Congratulations to Richard Debo Debson who bags his third Dead Pool title by bagging former New Zealand cricketer, Martin Crowe who lost his battle with cancer. Tears no doubt being shed in the Flaxen Saxon household this morning seeing as how Flaxen is such a huge cricket fan!
Well done, Debo. That’s three out of the last five and another one towards the target of five held by Dioclese (me). Clearly I going to have to pull my socks up.
So the slate has been wiped clean and everyone gets to pick a new ‘dead cunt walking’ as we move on to The Dead Pool 32.
A reminder of the rules :
1. Nominate who you think is the next cunt on the way out. You can have up to five choices.

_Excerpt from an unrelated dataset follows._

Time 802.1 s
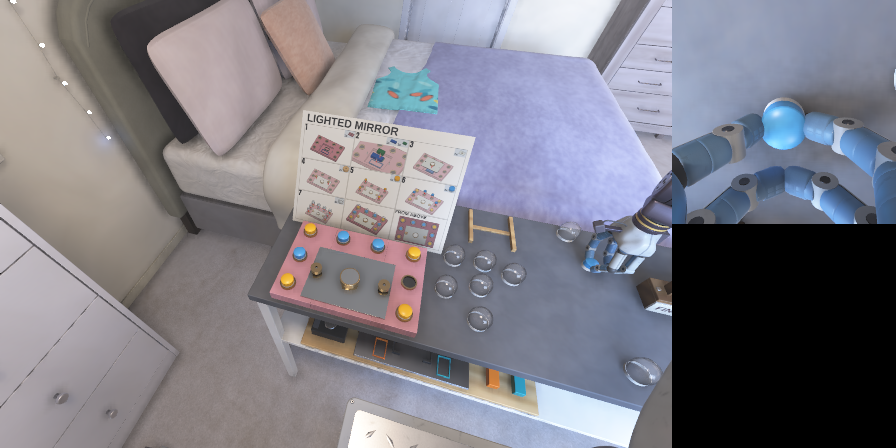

List your nominations in the comments of this post. It’s the current Dead Pool. Comments not in this post (e.g. in the previous one or other posts) will be ignored. Please wait for the reset when a pool is won and we move on. That way, we all know where we are!
2. You win if your Cunt dies first.
Then the slate is wiped clean and we start again. Of course, you can always be a cunt and steal someone else’s dead cunt candidate from the last Dead Pool.
3. It helps admin if you nominate one name per line, no numbers in front or comments afterwards. Comment what you like after your five names! A request – not a hard and fast rule – but it speeds up the list making if we can do a straight cut and paste to a spreadsheet.
Any cunt who tries to cheat by nominating the World’s Oldest Man or Woman is a cunt and will be ignored. Any anonymous cunt who can’t be bothered to make up a name for themselves will also be ignored. Oh, and the usual “Our Blog Our Rules” thing applies.